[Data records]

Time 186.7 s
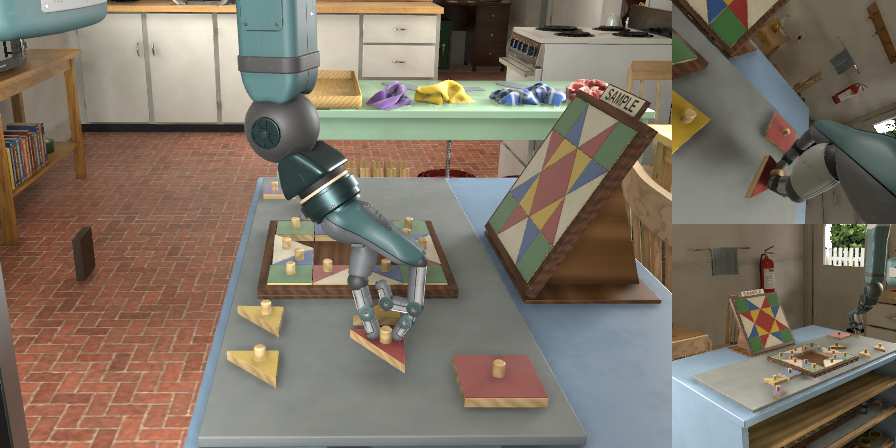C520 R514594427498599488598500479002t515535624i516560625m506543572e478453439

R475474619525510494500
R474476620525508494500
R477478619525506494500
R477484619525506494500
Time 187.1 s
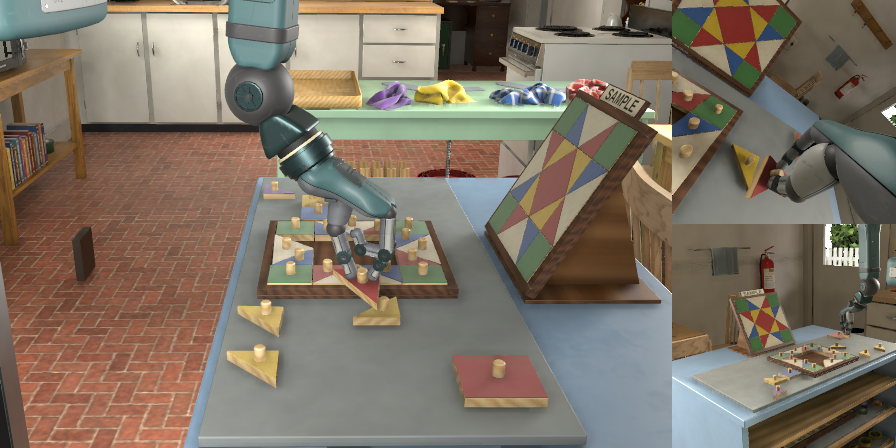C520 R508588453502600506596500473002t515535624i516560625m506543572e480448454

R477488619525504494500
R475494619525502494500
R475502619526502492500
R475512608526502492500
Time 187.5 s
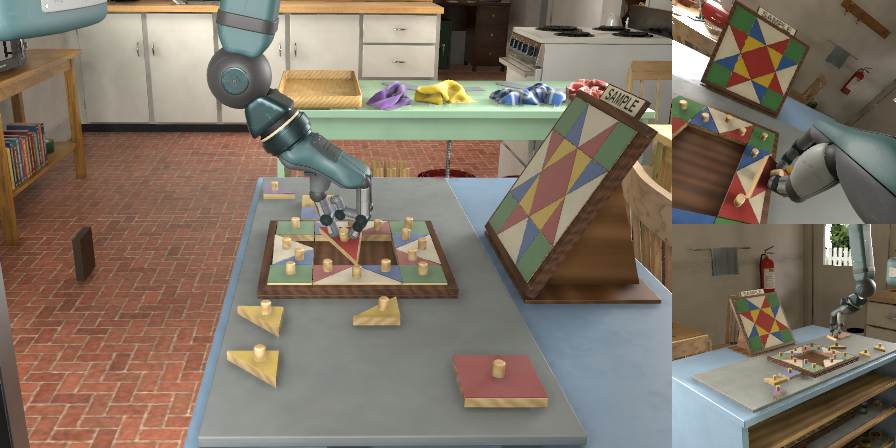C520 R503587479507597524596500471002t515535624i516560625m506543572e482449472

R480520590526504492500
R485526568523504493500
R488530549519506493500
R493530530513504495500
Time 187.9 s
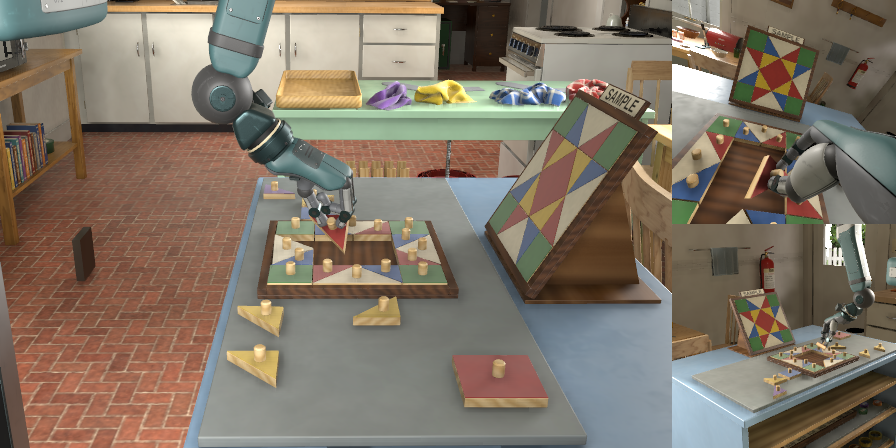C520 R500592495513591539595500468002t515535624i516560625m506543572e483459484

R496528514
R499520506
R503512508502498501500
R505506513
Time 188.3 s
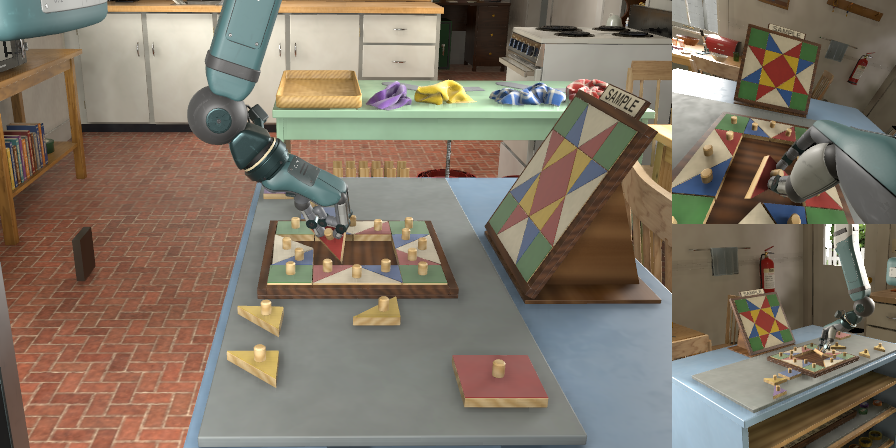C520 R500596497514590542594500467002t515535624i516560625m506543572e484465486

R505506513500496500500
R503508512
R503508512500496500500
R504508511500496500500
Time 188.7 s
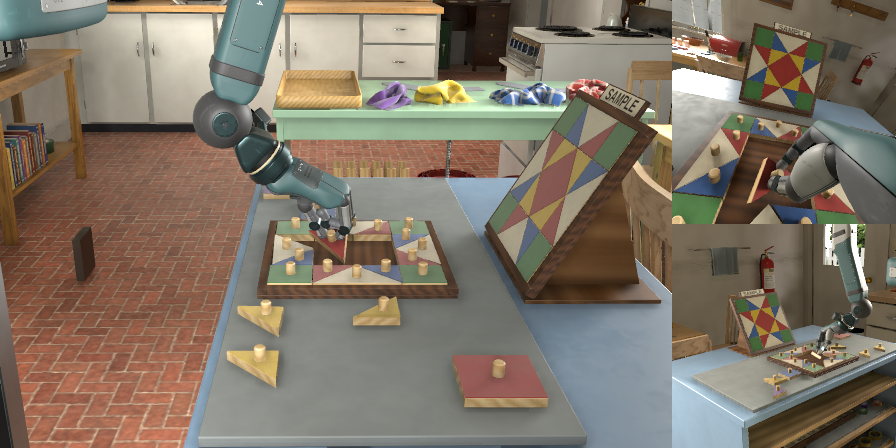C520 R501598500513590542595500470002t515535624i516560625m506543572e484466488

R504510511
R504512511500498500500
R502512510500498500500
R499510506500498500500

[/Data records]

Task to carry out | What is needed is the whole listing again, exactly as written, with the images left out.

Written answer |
Time 186.7 s
C520 R514594427498599488598500479002t515535624i516560625m506543572e478453439

R475474619525510494500
R474476620525508494500
R477478619525506494500
R477484619525506494500
Time 187.1 s
C520 R508588453502600506596500473002t515535624i516560625m506543572e480448454

R477488619525504494500
R475494619525502494500
R475502619526502492500
R475512608526502492500
Time 187.5 s
C520 R503587479507597524596500471002t515535624i516560625m506543572e482449472

R480520590526504492500
R485526568523504493500
R488530549519506493500
R493530530513504495500
Time 187.9 s
C520 R500592495513591539595500468002t515535624i516560625m506543572e483459484

R496528514
R499520506
R503512508502498501500
R505506513
Time 188.3 s
C520 R500596497514590542594500467002t515535624i516560625m506543572e484465486

R505506513500496500500
R503508512
R503508512500496500500
R504508511500496500500
Time 188.7 s
C520 R501598500513590542595500470002t515535624i516560625m506543572e484466488

R504510511
R504512511500498500500
R502512510500498500500
R499510506500498500500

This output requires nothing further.